手中的剑不自觉地又离鞘三分,左手的大么指顺势又一划而过,方冻住的伤口又被划了开来,白霁昀紧抿着嘴唇却不觉得痛,看着那木屋的目光又寒彻了一些
要将沈雷带回去虽然是件难事,但是却不是不可能,沈雷再厉害也是只身一人──不,他还带了个累赘端木香香,还不如独身来得利落!可是带回去又怎样?正如吴云烟所说,将沈雷强行带回或杀了端木香香,最终不过是换得一个两败俱伤的结局──而现在沈雷没有他却很自在也很快乐!他真的要亲手去毁了沈雷的幸福吗?在他对沈雷作了这许多错事一手毁了沈雷对自己的感情之后,再去毁了沈雷来之不易的平静吗?
他不知道他真的不知道该如何做才好然而一闭上眼睛,眼前却又是沈雷跳崖那一幕!那样的决裂那样的不留念实在是让他痛彻心肺、生不如死!不!他绝不要沈雷死在自己面前!
手中的剑反反复复地出鞘回鞘,不知疲惫地划过他的手,在迅速被风雪冻住的旧伤之上再留下新伤,地上的血被雪覆盖了一层又添了新的,白霁昀始终站在那里一动不动的,直至午夜寒风更寒,冰雪更冰,他整个人也被白雪盖了一层,他才僵硬地动了几动,微微上前一步,张了张口,想说的话最终没有发出声音来。
他活动了几下发硬的四肢,一个转身朝前走了数丈,又顿住了身体,抬头仰望那不断飘雪的天空,冷雪落在他的脸上缓缓化作了几道寒水,却分不清是雪水还是泪水。
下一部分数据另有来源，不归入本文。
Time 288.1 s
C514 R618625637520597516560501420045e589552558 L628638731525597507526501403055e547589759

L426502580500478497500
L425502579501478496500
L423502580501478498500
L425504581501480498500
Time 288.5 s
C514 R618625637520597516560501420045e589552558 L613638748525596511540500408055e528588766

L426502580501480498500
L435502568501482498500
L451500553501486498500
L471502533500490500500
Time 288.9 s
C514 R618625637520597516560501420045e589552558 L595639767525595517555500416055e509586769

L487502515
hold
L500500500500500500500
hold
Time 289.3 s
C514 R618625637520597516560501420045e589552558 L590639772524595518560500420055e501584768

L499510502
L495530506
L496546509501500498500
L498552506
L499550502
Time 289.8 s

骤然拔出惊风剑,他一把抓住自己蓄了多年的长发,一个剑起剑落便是一割而下,再缓缓地将剑放回剑鞘,将断发绕在了剑身之上一并埋入了雪中,一声长叹,却不敢再回头,只是在心中道了一声:珍重,沈雷哥,你我再见,只怕是来生了
僵硬的步伐缓缓地朝前走去,孤寂的身影最终消失在了茫茫黑夜之中
屋内的沈雷又岂知这一切?
他压着越来越紧张、呼吸越来越沈的端木香香,警惕地感觉着外面的杀气,令他不解的是,那杀气反反复复忽明忽暗,让他实在摸不透来人的底细──这人来此究竟是为何?每一次他以为对方要闯入之时,那猝然加重的杀气又在瞬间消失得无影无踪,令他不知该如何防范,更是弄不明白这究竟是怎么一回事!
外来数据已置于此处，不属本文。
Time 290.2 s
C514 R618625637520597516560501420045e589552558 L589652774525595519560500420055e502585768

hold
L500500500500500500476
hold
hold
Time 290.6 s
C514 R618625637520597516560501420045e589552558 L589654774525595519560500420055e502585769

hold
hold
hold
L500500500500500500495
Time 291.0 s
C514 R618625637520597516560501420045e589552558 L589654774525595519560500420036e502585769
但是他却不敢轻易地和对方挑明,也许这浓烈的杀气所针对的并不是自己,自己贸然跳出反而惹了麻烦,更何况他现在的身子实在是羞于见人,而也因为这身子,他不愿意轻易出手,以免伤了这腹中胎儿!
他在黑暗之中一直屏气等待着,而等待的结果则是那人的离去,有些沉重的步伐便是连端木香香这样不懂武的弱女子也听得出来那渐行渐远的脚步声。
直到那脚步声消失了许久,端木香香才小心翼翼地问道:沈雷大哥那人走了吗?
似乎走了沈雷有些不便的身子吃力地从端木香香身上爬起,他在黑暗之中沈思了一会,突然把灯一点,急急地对端木香香道:你快去收拾东西!我们这就走!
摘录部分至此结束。